By GlobalData Healthcare

On July 20, Agios Pharmaceuticals announced the FDA approval of its isocitrate dehydrogenase-1 (IDH1) inhibitor Tibsovo (ivosidenib) for the treatment of relapsed/refractory (r/r) acute myeloid leukemia (AML) with IDH1 mutations. Tibsovo is Agios’ second approved medicine in less than a year following the approval of the IDH2 inhibitor Idhifa (enasidenib) in IDH2-mutated r/r AML on August 1, 2017. The two approvals present a significant revenue opportunity for Agios, as IDH mutations are found in approximately 20% of AML patients, corresponding to a market size of 10,000 patients in the US and EU.

The FDA approval was based on a single-arm Phase I study (NCT02074839) of 174 patients with IDH1-mutated r/r AML who received a median number of two (range, 1–6) prior therapies. In this heavily pretreated patient cohort, treatment with Tibsovo resulted in complete remission (CR) and CR with partial hematologic improvement (CRh) rates of 32.8%, and a median overall survival (mOS) of 18 months.
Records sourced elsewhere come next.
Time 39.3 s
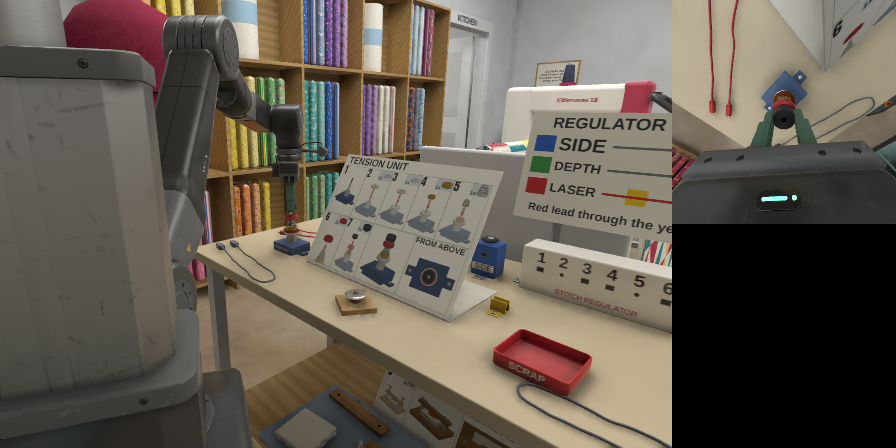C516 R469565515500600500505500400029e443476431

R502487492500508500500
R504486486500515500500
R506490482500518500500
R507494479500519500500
The mOS was 8.8 months for the overall population, which compares favorably with historical OS of less than five months in r/r AML that progressed on two prior therapies. Similar to Idhifa, differentiation syndrome was observed following treatment with Tibsovo, affecting 19% of patients in this study. Consequently, the FDA included a boxed warning for differentiation syndrome in the label of Tibsovo, which could be fatal if not treated but otherwise can be managed by corticosteroid therapy.

Despite having the first-to-market advantage and being the only marketer of IDH inhibitors, GlobalData anticipates Agios’ revenues from Idhifa and Tibsovo to grow gradually due to initial approvals in the smaller, heavily-treated AML patient population. This has been reflected by the modest revenues of Idhifa reported at $13M and $14M in Q4 2017 and Q1 2018, respectively. In line with this, Agios currently estimates an initial target population of 700–1100 patients with IDH1-mutated r/r AML who are eligible for treatment with Tibsovo annually. However, the extensive clinical development programs will bolster revenue growth as both agents are granted label expansions to the much larger treatment-naïve, IDH-mutated AML population.
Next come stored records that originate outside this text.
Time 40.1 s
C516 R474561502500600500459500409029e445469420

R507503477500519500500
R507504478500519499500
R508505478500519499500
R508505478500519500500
Taking into account their use in AML in earlier treatment lines, Agios estimates the market opportunity for both Idhifa and Tibsovo to be approximately $2B—a significant sum that is likely to grow even higher as further opportunity abounds in other indications. This opportunity is particularly evident for Tibsovo, as IDH1 mutations are prevalent in multiple oncology indications including cholangiocarcinoma (14%), low grade glioma (80%), chondrosarcoma (50%), and myelodysplastic syndromes (8% IDH1 and IDH2 combined). The prospective addition of these indications to Tibsovo’s label will expand the drug’s eligible target population by an additional 16,000 patients, resulting in future revenues that will surpass the current estimates by at least two fold.